Können Sie auf Knopfdruck lustig sein?

Das klappt ganz gut. Dafür bin ich aber auch zu sehr Dienstleister. Es ist ja immer noch so, dass die Leute nicht zu meiner Gnaden da sind, sondern richtig Geld für die Karte bezahlt haben. Ich muss und möchte dann auch abliefern. Es ist ein Automatismus, der sich einstellt, wenn man auf die Bühne geht.

Bleibt da überhaupt noch Platz für Lampenfieber?

Lampenfieber habe ich noch und das wird natürlich schlimmer, je größer die Halle ist, in der ich spiele. Besonders groß ist das Lampenfieber außerdem, wenn Menschen im Publikum sitzen, die mir unheimlich wichtig sind.

Also kommen auch Freunde und Familie zu den Shows?

Meine Eltern sind eigentlich bei fast allem, was ich hier in der Nähe mache, dabei.

Gefällt Ihren Eltern alles, was Sie machen?

Meiner Mutter ist es manchmal zu viel. Meinem Vater nicht, dem ist alles egal. Mein Vater ist total abgehärtet. Ich mache seit 20 Jahren Fernsehen. Ich habe 1999 als Praktikantin angefangen, seitdem sind meine Eltern mit mir einen ganz langen und auch harten Weg gegangen. Mittlerweile sind sie Comedy-Experten und kennen auch viele Shows von Kollegen. Die beiden haben eine ganz klare Meinung, was sie super und was sie scheiße finden.

Ihre Sprüche sind manchmal unter der Gürtellinie. Muss das sein?

Ich finde, dass es vor allen Dingen beim Thema Sexismus angebracht ist. Das Ganze lässt sich nämlich auch umdrehen, also dass eine Frau sexistisch ist. Und dann hört bei vielen der Spaß direkt auf. Manchmal muss man etwas derber in der Tonauswahl werden.

Waren Sie schon immer so?

Ich bin schon immer irgendwie vulgär gewesen in der Sprache. Mir hat es Spaß gemacht, so zu sprechen. Ich weiß nie so recht, wo es Stilmittel ist und wo ich es einfach bin.

Also erleben die Menschen im Publikum die echte Carolin Kebekus auf der Bühne?

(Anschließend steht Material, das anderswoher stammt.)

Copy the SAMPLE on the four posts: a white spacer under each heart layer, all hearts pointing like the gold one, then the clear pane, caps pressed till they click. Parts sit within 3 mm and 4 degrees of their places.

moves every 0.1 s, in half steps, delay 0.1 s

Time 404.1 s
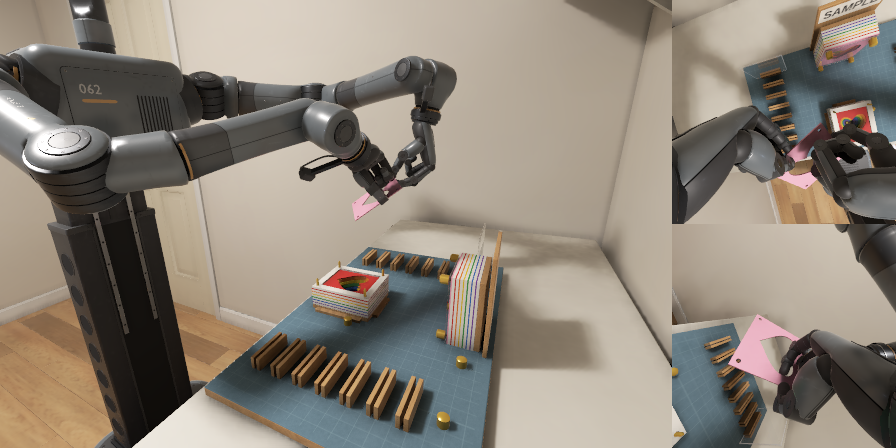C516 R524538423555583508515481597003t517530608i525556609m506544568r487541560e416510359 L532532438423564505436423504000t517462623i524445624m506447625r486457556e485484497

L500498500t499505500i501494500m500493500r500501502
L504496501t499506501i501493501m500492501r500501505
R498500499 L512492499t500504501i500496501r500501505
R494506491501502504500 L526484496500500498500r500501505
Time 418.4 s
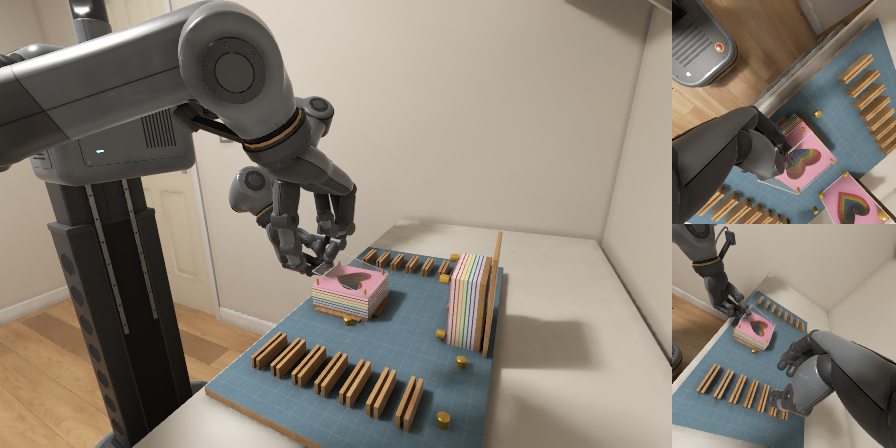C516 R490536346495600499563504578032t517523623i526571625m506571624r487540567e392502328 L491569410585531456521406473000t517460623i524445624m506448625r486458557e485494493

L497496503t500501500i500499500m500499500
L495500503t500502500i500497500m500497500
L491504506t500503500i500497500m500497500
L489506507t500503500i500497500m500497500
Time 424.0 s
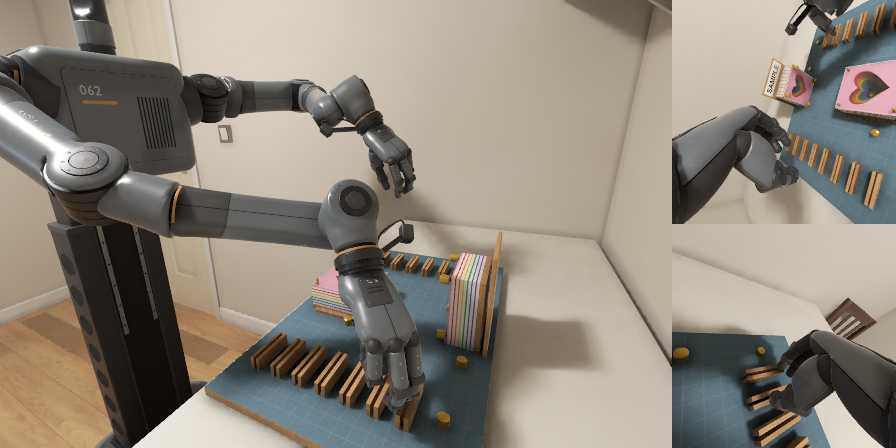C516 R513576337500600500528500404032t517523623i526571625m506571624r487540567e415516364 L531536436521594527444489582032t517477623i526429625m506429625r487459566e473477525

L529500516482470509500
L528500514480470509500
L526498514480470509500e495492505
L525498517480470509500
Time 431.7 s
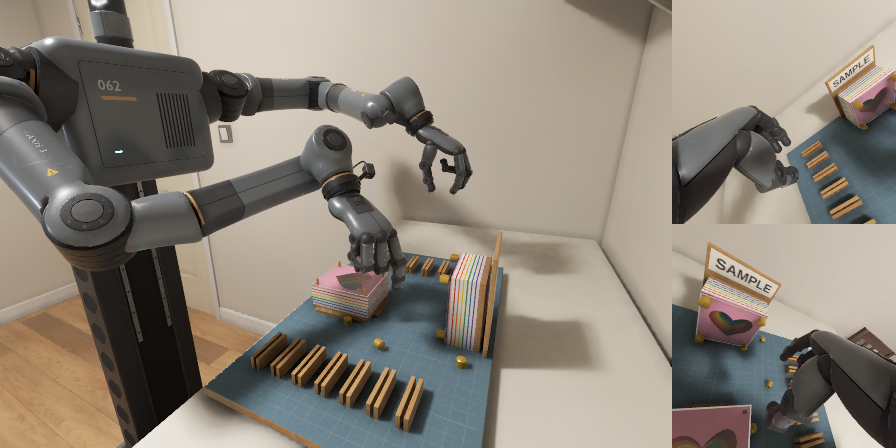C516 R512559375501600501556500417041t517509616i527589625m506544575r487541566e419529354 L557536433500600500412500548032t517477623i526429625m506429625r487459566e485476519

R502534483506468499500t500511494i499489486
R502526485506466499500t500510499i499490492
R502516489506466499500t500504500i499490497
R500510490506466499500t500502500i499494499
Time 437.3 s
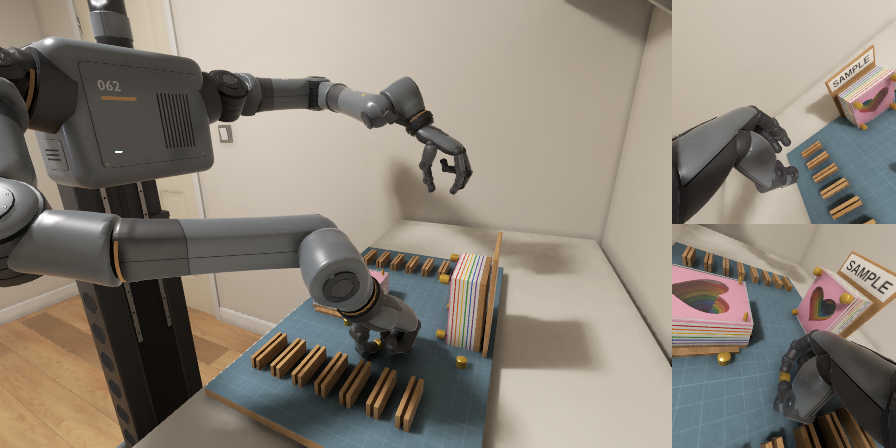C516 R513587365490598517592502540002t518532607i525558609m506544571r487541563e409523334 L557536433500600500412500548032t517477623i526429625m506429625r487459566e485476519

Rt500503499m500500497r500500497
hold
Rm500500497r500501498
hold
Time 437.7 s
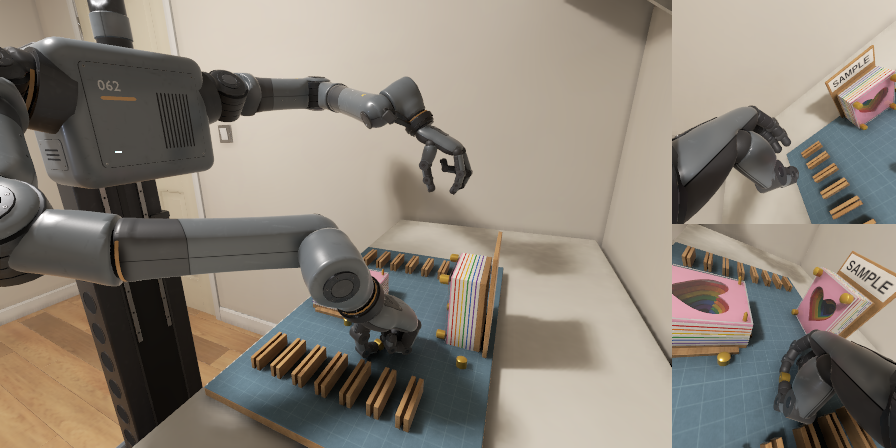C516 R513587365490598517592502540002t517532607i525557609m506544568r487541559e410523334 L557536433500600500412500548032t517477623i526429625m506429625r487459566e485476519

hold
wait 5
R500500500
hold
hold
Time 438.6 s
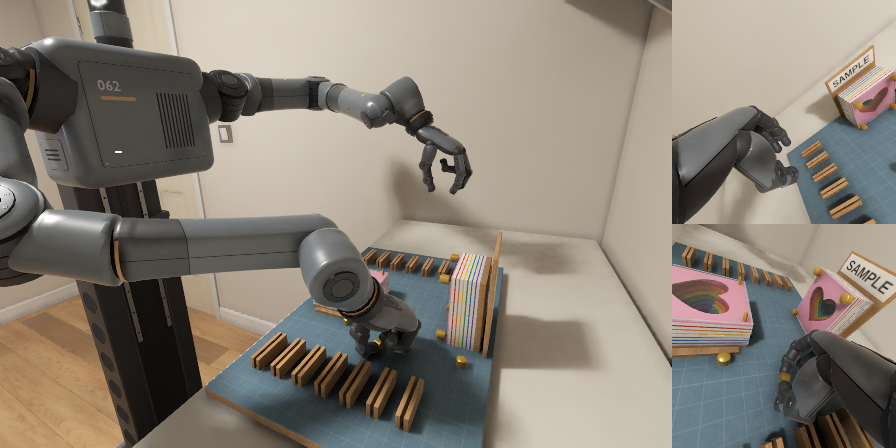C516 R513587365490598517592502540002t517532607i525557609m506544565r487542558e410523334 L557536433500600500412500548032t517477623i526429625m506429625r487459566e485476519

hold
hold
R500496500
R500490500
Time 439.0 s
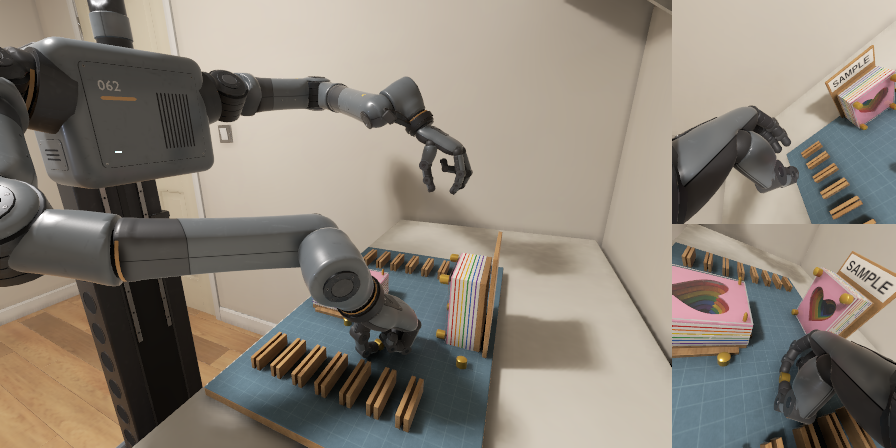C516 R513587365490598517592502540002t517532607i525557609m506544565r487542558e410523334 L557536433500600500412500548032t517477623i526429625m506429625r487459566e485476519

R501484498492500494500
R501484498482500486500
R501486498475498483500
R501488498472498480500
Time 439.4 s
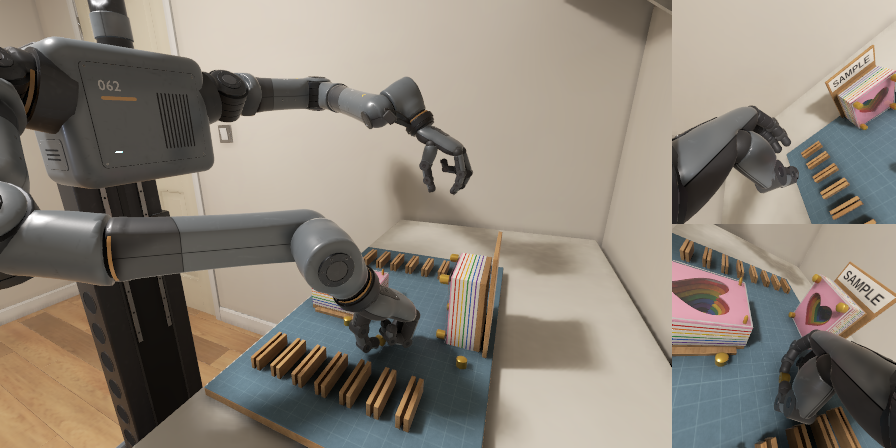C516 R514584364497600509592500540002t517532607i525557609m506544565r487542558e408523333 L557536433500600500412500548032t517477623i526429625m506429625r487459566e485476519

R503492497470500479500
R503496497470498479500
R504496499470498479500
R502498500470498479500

Naja, es ist immer noch eine Figur. Aber sagen wir mal so: Die Menschen, die mich kennen, wundern sich jetzt nicht.

Sind Sie jemand, der auch Abseits der Bühne im Rampenlicht steht?

Früher als ich jünger war, war ich der Mittelpunkt jeder Party. Ich war immer die, die am Ende in der Küche stand und lustige Geschichten erzählt hat, während alle drumherum standen. Das brauche ich gar nicht mehr. Ich bin froh, wenn ich mal irgendwo bin und es nicht um mich geht. Ich liebe es, Kollegen auf ihren Shows zu besuchen und dann einfach Backstage zu sein.

Können Sie sich vorstellen, jemals etwas anderes zu machen?

Ich kann mir schon vorstellen, dass ich irgendwann nicht mehr den Druck haben möchte, alleine dafür verantwortlich zu sein. Dann würde ich mehr Musik machen oder andere Dinge. Aber ich kann mir nicht vorstellen, die Bühne für immer hinter mir zu lassen.

Die Termine:

29.+30.11. Köln (Lanxess Arena), 5. 12. Dortmund (Westfalenh.), 14.12. Krefeld (Yayla Arena), 15.12. Bielefeld (Seidensticker Halle), 19.1.2020 Essen (Grugahalle),
13.3. Bochum (RuhrCongress),
14.3. Düsseldorf (MEH), 21.3. Münster (Halle Münsterland), 22.3. Siegen (Siegerlandhalle). Tickets ab ca. 35 €.